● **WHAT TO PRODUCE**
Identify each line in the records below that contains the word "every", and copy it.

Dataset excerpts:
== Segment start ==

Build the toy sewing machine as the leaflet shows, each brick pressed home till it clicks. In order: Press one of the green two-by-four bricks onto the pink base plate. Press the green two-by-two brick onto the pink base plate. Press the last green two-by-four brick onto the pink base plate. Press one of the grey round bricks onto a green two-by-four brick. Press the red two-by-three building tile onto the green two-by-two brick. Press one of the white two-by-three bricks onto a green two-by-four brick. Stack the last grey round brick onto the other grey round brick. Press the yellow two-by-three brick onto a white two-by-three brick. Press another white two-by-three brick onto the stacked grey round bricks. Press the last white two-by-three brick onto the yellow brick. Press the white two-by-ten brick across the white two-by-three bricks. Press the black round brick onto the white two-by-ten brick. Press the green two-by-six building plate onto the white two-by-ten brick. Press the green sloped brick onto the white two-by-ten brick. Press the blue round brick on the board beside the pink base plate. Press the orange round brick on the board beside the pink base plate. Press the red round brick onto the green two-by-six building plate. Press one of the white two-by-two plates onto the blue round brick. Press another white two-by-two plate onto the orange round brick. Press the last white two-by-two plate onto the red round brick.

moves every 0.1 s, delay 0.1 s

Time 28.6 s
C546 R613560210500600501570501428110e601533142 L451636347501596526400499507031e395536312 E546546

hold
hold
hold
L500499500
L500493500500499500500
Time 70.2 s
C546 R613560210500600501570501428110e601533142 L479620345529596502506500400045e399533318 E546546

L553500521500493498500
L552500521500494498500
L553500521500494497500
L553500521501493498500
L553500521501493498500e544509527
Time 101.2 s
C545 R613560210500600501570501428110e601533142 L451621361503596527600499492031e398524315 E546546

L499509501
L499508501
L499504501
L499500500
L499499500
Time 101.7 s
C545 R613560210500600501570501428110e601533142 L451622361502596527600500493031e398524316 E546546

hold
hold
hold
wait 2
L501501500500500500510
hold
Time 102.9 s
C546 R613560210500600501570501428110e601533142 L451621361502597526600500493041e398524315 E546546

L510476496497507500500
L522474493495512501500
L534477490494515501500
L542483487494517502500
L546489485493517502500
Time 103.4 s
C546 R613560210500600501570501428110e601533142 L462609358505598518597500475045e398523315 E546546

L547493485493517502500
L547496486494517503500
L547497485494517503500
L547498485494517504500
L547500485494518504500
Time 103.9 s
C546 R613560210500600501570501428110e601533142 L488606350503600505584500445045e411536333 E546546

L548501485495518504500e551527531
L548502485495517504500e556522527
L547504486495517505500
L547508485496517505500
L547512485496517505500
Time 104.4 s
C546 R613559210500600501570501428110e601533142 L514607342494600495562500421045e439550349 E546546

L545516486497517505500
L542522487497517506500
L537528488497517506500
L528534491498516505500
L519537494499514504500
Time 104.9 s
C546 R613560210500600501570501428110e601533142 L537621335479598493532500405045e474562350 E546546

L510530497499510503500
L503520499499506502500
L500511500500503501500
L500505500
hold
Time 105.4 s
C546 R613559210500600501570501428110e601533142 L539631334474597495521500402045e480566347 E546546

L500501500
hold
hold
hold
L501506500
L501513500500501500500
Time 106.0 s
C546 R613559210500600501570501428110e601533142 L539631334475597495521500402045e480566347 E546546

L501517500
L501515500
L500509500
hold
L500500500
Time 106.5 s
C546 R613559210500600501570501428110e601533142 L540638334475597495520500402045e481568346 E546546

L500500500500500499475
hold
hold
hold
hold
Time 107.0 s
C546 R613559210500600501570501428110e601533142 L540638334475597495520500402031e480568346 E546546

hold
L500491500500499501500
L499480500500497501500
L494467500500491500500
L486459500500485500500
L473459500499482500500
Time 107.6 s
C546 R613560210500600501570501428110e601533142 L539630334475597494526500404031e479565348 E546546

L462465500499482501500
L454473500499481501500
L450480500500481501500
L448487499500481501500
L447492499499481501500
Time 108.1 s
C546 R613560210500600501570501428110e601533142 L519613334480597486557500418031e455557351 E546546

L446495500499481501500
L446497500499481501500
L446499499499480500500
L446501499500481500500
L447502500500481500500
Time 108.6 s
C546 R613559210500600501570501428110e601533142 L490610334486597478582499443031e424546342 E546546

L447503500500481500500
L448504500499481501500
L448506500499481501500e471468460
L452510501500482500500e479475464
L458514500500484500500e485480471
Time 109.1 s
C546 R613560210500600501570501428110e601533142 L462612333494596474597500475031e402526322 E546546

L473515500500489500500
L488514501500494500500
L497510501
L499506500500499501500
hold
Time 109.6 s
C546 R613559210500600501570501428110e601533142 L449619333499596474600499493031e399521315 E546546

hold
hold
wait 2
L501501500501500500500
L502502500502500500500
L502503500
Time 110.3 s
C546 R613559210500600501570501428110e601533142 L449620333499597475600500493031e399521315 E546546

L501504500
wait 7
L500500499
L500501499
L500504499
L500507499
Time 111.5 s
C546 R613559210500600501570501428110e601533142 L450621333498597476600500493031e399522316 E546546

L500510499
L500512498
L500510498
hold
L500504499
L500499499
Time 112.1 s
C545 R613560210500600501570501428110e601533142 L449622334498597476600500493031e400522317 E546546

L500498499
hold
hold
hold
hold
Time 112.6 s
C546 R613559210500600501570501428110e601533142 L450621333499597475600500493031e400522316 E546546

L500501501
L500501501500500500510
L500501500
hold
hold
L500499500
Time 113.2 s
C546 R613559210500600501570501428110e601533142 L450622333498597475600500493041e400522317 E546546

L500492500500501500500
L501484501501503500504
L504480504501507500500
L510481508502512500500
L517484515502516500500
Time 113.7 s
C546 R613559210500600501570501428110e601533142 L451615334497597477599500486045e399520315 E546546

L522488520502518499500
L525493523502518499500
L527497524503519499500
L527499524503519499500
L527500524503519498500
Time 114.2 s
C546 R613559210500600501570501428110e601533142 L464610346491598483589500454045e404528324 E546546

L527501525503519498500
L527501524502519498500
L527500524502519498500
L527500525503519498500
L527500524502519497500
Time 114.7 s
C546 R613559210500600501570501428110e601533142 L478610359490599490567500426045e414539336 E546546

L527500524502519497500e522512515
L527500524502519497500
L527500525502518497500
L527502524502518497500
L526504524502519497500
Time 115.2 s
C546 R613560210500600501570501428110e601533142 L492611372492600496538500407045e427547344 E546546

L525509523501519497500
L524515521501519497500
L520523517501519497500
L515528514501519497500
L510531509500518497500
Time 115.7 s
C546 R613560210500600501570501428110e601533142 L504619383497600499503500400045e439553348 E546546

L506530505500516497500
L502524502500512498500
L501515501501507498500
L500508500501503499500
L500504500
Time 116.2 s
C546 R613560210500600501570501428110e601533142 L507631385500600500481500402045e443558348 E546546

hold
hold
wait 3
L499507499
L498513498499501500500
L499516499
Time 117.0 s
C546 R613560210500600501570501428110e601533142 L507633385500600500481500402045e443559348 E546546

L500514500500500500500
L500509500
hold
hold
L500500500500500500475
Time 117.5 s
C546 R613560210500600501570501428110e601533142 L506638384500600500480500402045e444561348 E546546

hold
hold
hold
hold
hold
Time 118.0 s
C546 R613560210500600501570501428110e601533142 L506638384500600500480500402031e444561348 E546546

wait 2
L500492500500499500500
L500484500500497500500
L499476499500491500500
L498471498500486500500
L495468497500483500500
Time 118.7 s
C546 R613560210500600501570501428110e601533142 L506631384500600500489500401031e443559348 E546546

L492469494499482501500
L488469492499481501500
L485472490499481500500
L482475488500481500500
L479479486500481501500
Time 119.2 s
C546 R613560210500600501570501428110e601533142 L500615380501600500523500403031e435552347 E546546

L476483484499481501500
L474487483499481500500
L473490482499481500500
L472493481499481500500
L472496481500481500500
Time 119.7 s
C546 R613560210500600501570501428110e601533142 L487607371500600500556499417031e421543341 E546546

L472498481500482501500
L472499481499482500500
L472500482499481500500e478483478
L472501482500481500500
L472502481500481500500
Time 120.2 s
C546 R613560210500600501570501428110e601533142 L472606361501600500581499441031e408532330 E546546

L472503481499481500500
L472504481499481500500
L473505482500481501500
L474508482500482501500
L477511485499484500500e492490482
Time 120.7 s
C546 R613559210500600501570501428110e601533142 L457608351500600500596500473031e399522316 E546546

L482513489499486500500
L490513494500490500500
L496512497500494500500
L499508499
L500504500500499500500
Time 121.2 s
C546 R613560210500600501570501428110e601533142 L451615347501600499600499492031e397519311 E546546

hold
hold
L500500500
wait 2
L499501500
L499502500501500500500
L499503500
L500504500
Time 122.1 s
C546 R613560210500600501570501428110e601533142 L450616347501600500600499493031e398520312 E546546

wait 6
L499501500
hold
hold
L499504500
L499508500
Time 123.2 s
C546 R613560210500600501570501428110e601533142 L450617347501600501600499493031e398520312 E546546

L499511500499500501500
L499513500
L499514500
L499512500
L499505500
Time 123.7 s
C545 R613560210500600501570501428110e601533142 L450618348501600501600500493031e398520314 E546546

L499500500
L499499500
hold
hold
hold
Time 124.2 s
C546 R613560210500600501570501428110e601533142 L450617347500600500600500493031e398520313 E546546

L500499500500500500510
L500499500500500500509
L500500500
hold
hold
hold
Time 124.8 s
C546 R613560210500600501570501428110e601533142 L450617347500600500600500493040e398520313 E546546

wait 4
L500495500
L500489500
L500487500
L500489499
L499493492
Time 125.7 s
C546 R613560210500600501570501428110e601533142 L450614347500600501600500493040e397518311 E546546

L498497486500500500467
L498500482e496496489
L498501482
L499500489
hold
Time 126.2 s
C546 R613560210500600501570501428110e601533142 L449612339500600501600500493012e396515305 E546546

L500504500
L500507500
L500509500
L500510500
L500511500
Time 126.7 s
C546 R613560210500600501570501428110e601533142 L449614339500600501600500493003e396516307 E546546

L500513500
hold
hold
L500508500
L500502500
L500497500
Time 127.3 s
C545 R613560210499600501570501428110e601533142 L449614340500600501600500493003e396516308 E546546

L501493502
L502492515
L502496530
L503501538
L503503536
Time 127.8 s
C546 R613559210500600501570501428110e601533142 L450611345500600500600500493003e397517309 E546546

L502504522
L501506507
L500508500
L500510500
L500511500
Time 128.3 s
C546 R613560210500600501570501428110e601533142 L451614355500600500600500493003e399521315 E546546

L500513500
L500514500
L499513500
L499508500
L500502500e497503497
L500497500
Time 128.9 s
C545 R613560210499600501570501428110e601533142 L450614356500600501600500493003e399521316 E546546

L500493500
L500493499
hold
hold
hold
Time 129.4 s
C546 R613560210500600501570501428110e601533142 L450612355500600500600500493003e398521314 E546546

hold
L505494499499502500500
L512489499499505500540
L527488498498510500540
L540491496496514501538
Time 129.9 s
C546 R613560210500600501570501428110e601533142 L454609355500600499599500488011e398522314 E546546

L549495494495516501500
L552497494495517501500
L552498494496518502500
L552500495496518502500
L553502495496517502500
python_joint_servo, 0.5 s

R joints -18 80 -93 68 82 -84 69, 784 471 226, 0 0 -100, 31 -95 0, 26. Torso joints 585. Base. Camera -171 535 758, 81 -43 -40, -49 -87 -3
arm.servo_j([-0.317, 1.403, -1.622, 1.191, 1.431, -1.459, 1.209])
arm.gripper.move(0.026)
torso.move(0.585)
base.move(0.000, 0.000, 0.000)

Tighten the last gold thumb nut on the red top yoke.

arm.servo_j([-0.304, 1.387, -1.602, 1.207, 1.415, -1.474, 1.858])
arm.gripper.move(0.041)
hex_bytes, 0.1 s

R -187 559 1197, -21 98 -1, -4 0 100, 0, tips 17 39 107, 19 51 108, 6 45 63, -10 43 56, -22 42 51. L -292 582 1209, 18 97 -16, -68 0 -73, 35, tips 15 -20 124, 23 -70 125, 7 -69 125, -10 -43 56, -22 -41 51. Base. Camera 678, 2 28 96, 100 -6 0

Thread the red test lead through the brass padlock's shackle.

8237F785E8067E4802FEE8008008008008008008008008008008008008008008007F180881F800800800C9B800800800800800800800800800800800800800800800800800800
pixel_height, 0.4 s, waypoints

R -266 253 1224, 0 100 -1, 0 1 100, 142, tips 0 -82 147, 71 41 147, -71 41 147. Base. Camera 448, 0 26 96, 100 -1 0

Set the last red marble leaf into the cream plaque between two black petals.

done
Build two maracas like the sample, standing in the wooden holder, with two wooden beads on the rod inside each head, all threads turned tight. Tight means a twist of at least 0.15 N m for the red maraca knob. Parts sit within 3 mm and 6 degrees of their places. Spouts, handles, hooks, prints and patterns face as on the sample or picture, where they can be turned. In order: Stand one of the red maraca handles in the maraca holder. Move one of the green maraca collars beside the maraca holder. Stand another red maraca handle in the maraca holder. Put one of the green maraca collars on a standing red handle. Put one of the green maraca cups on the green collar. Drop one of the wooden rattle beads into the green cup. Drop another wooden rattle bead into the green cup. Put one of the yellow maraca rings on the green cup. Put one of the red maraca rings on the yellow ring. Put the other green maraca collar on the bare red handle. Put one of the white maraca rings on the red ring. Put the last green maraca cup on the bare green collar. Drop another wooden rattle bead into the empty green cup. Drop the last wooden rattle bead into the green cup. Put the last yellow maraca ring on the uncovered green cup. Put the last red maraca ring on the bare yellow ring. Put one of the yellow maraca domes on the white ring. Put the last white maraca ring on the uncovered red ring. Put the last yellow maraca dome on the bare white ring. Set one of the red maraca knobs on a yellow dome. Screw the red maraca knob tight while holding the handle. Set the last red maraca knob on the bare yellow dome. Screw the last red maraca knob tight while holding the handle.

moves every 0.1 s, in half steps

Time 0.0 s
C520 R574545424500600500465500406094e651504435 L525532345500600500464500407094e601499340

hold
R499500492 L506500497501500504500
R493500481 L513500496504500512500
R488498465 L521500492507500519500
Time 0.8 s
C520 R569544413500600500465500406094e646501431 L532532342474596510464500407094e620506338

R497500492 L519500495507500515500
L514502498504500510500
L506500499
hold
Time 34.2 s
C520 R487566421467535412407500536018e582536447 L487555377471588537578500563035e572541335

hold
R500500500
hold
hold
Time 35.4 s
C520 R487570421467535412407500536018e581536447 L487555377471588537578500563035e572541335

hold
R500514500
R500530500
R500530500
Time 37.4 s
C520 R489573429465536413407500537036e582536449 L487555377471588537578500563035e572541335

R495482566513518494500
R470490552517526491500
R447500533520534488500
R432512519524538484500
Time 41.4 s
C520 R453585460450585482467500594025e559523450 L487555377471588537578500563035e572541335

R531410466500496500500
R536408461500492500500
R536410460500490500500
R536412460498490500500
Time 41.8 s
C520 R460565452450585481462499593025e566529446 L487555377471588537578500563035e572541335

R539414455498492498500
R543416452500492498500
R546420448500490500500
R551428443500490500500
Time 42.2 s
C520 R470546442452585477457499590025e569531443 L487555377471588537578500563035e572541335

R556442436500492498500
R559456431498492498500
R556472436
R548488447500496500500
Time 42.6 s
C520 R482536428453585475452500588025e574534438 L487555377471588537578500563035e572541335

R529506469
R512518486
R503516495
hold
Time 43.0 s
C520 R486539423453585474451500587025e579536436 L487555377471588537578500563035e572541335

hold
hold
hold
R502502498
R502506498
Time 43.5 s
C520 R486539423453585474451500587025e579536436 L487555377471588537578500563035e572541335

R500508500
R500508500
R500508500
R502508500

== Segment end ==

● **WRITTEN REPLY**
moves every 0.1 s, delay 0.1 s
moves every 0.1 s, in half steps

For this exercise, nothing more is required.